Stabilizing healthcare database security is critical for hospitals
Technology is revolutionizing the healthcare industry, but for all the benefits offered by artificial intelligence, machine learning and embedded sensors, there are also new risks associated with the always-connected world. As mobile healthcare technology rapidly advances, physicians are now able to monitor patients remotely by streaming data live across the internet. The BBC reports that doctors are now even operating on patients who are hundreds of miles away. Though this is more convenient, it also means data is being created at an unprecedented scale, making healthcare database security one of the biggest risks facing patients and providers.
Protecting and securing all this data has never been more critical. The Office of Civil Rights reports that in 2015, more than 112 million patient records were compromised.
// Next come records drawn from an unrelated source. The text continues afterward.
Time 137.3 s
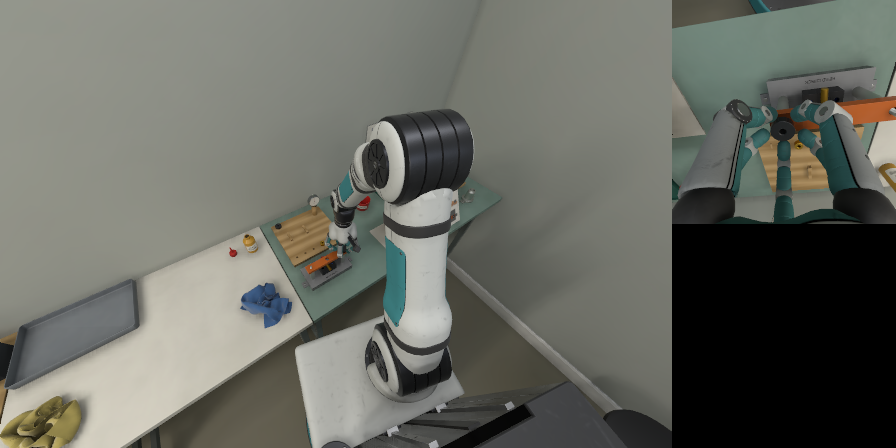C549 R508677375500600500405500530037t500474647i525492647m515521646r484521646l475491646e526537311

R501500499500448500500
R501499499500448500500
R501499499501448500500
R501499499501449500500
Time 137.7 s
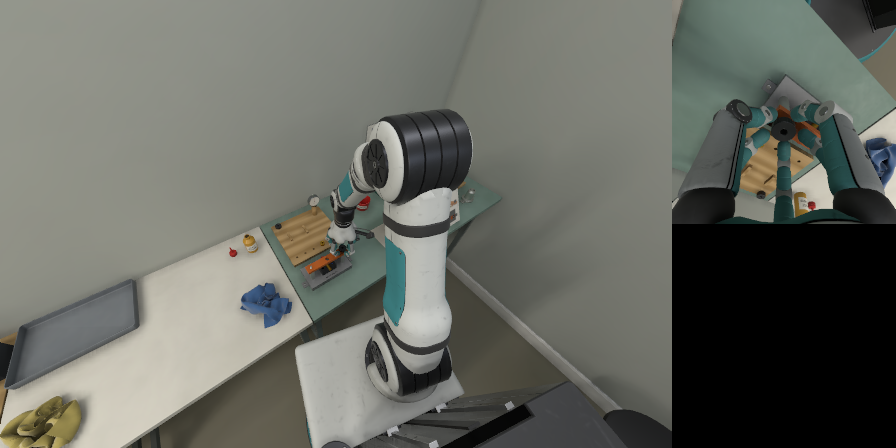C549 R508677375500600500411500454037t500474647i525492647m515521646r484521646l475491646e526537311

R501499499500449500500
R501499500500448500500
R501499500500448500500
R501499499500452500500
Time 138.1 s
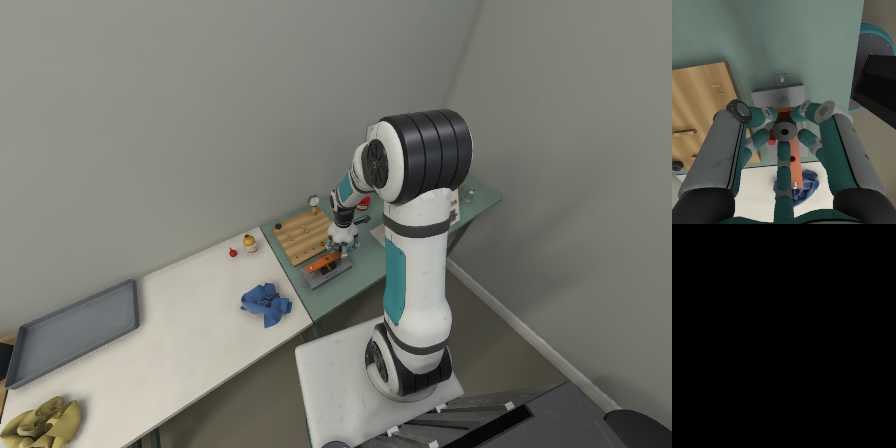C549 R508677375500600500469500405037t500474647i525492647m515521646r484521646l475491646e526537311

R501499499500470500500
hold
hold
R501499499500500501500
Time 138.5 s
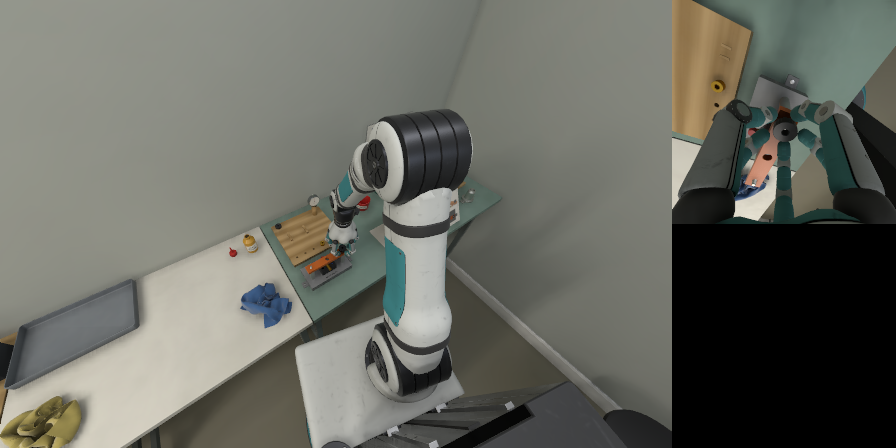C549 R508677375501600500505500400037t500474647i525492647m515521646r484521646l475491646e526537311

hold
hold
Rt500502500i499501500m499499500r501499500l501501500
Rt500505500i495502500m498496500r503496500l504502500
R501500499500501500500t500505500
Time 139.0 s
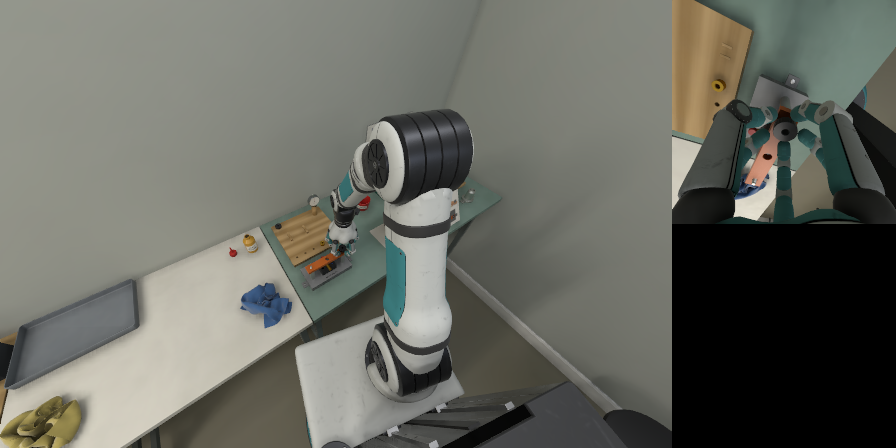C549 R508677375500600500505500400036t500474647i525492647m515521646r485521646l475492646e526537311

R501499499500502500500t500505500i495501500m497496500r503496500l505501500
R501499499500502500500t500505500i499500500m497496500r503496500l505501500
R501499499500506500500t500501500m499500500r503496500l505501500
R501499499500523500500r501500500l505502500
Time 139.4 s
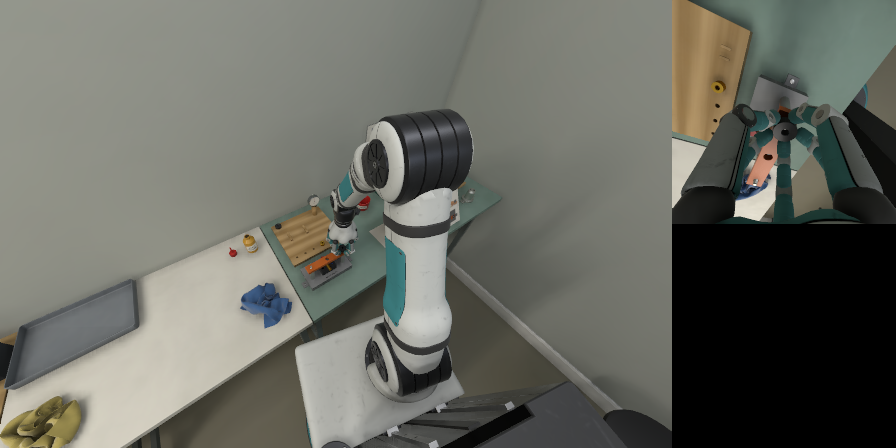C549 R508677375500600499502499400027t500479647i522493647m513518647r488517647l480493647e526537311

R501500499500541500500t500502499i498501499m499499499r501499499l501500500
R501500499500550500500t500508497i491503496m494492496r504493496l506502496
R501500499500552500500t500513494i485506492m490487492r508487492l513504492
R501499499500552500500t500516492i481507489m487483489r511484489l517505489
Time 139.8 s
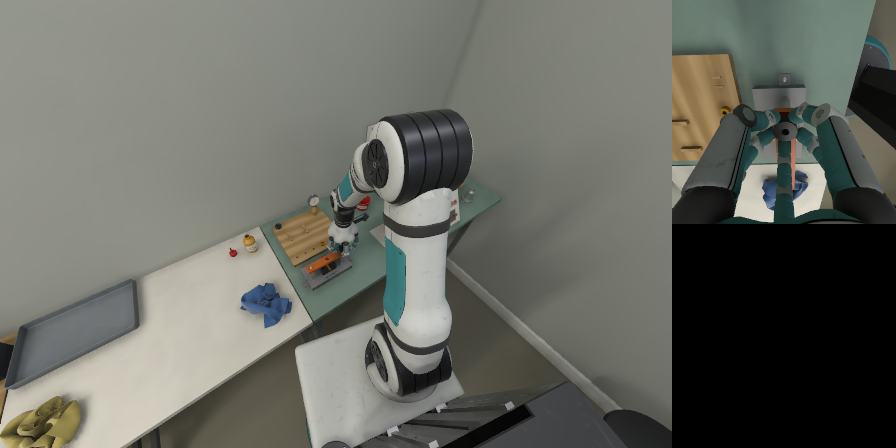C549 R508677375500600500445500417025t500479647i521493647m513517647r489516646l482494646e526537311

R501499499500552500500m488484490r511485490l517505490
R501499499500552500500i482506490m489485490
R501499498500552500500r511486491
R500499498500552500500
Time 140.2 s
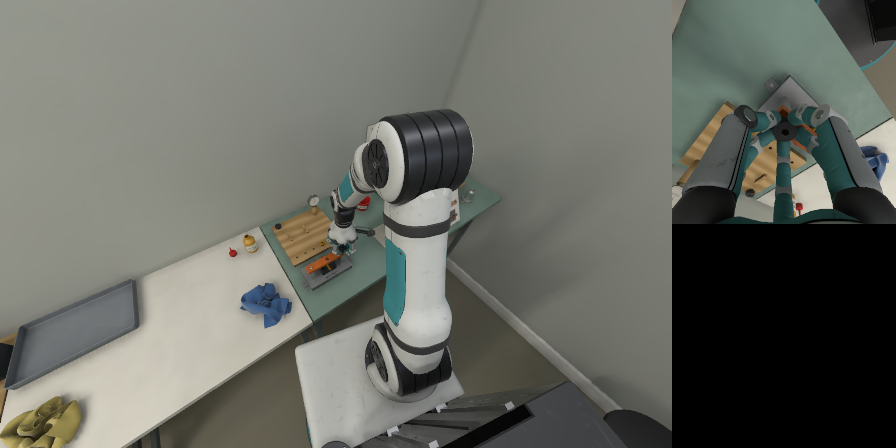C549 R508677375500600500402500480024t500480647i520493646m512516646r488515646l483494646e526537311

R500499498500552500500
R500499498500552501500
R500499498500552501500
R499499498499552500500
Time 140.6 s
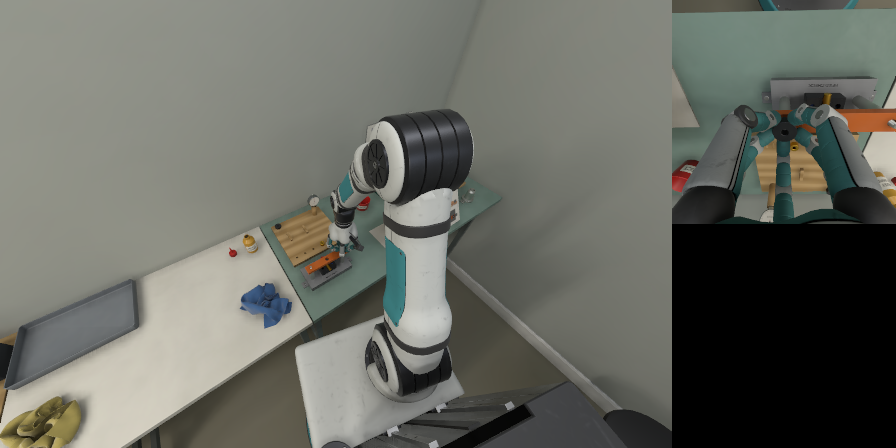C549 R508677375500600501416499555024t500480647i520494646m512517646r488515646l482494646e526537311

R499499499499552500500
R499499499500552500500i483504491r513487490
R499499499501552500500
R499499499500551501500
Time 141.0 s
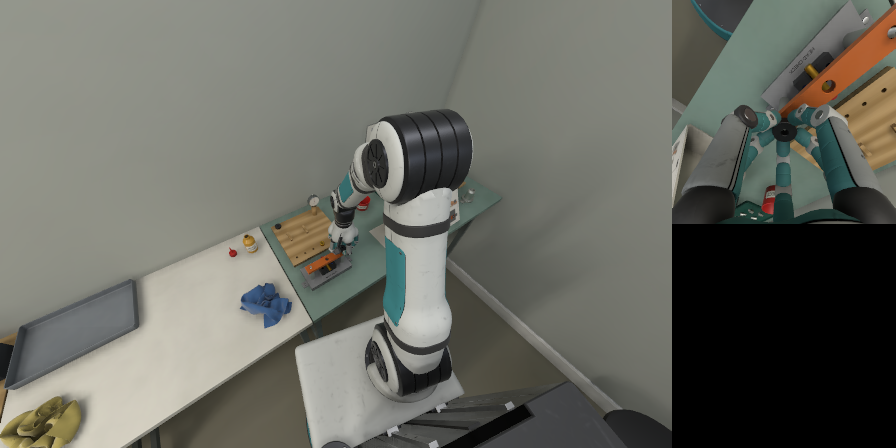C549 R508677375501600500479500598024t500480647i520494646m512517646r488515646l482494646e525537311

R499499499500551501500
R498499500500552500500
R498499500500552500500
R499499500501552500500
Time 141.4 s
Since then, cybercriminals have become even more aware of the value of healthcare records.
One of the most recent trends is the proliferation of ransomware — malicious software that encrypts all of a victim’s files — being used to attack hospitals and extort ransoms before releasing the records. According to a study conducted by the Institute for Critical Infrastructure Technology, “ransomware attacks on healthcare organizations will wreak havoc on America’s critical infrastructure community.” For example, a Los Angeles hospital paid almost $17,000 last year to re-obtain access to its computer systems after a ransomware attack.
At all points along the chain, patient information is at risk, and healthcare providers need to ensure they’re doing everything they can to keep it from falling into the wrong hands. Here are five ways you can ensure patients’ data is as secure as possible:
1. Protect the cloud
Having patient data available on all computers, smartphones and tablets makes life so much easier for doctors and nurses. However, this convenience brings huge risks. Collecting data in a single online repository attracts the attention of cybercriminals who want access to as much information as possible in a single place.
The Health Insurance Portability and Accountability Act (HIPAA) does not specify where healthcare data can be stored or how it should be safeguarded, but it does say those safeguards need to be sufficient to be effective and operational. For you, this means closely assessing cloud providers and asking whether they specialize in protecting healthcare information and whether they use advanced technologies to mitigate advanced threats.
Continuously assess the merits of cloud providers, monitor any changes they’re making and check whether they’re keeping up with industry best practices in order to maintain the privacy and security of patients’ data.
2. Always back up your data
With ransomware attacks against hospitals on the rise, one key measure is to regularly back up all data. By backing up patient records, it means you can reset your systems if a ransomware attack occurs. The backups, of course, need to be held at a separate location on a different network from the live data, preventing the cybercriminals from compromising that information, too.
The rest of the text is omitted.